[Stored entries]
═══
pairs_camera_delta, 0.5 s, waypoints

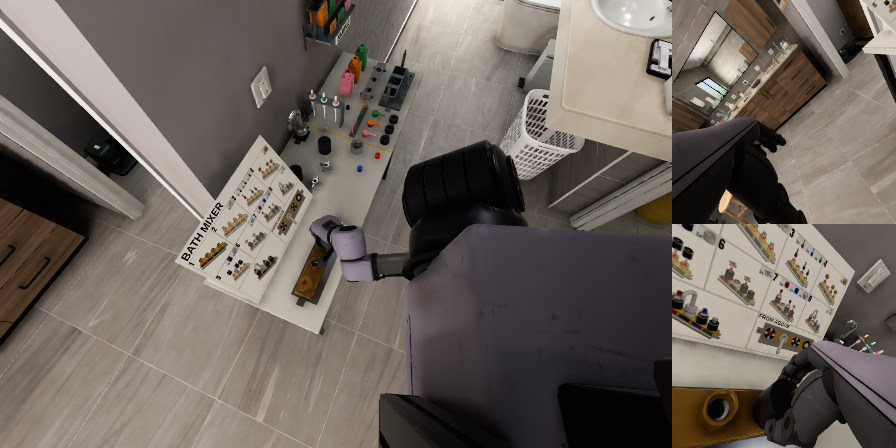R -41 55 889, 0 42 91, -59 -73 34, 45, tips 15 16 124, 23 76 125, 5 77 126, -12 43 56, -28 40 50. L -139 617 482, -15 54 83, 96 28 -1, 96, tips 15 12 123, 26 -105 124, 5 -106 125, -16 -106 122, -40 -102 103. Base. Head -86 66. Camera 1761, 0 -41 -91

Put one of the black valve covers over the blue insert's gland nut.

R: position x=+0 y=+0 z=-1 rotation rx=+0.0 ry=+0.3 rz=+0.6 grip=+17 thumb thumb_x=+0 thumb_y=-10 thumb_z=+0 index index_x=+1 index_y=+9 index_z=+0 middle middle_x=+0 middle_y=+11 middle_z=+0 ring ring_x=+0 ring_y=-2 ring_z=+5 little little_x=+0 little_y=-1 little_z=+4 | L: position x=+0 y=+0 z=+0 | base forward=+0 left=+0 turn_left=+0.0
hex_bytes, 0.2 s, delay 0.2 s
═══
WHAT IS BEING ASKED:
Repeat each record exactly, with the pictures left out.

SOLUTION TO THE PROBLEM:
pairs_camera_delta, 0.5 s, waypoints

R -41 55 889, 0 42 91, -59 -73 34, 45, tips 15 16 124, 23 76 125, 5 77 126, -12 43 56, -28 40 50. L -139 617 482, -15 54 83, 96 28 -1, 96, tips 15 12 123, 26 -105 124, 5 -106 125, -16 -106 122, -40 -102 103. Base. Head -86 66. Camera 1761, 0 -41 -91

Put one of the black valve covers over the blue insert's gland nut.

R: position x=+0 y=+0 z=-1 rotation rx=+0.0 ry=+0.3 rz=+0.6 grip=+17 thumb thumb_x=+0 thumb_y=-10 thumb_z=+0 index index_x=+1 index_y=+9 index_z=+0 middle middle_x=+0 middle_y=+11 middle_z=+0 ring ring_x=+0 ring_y=-2 ring_z=+5 little little_x=+0 little_y=-1 little_z=+4 | L: position x=+0 y=+0 z=+0 | base forward=+0 left=+0 turn_left=+0.0
hex_bytes, 0.2 s, delay 0.2 s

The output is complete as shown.